Ensure that the etcd cluster is healthy:

ETCDCTL_API=3 etcdctl --endpoints=https://127.0.0.1:2379 \
  --cacert=/etc/kubernetes/pki/etcd/ca.crt \
  --cert=/etc/kubernetes/pki/etcd/server.crt \
  --key=/etc/kubernetes/pki/etcd/server.key \
  endpoint health

You should see that the etcd node is healthy.

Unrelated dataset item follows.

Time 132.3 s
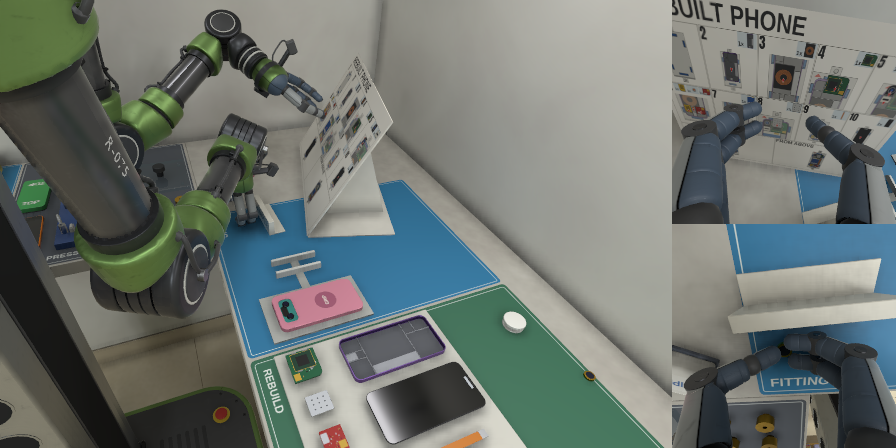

Best Practices for etcd Backup and Restore

Backup Frequency: Regularly back up etcd, especially after significant changes to the cluster.
Storage Location: Store etcd backups in a secure, off-site location (e.g., cloud storage).
Automated Monitoring: Use monitoring tools (e.g., Prometheus or etcd alarms) to keep an eye on the health of your etcd cluster.
Backup Validation: Periodically test your backups by restoring them in a non-production environment to ensure they are usable.

Conclusion

Backing up and restoring etcd is crucial to maintaining the integrity and availability of your Kubernetes cluster. By regularly backing up etcd and automating the process in production, you can safeguard your cluster’s state and quickly recover from failures. Whether you're managing a small development cluster or a large production environment, etcd backup strategies are essential for effective disaster recovery.